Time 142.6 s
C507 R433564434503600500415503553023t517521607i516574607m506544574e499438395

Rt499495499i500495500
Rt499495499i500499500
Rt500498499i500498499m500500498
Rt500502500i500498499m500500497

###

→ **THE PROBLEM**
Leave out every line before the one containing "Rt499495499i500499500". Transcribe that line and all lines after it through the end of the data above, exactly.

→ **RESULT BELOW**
Rt499495499i500499500
Rt500498499i500498499m500500498
Rt500502500i500498499m500500497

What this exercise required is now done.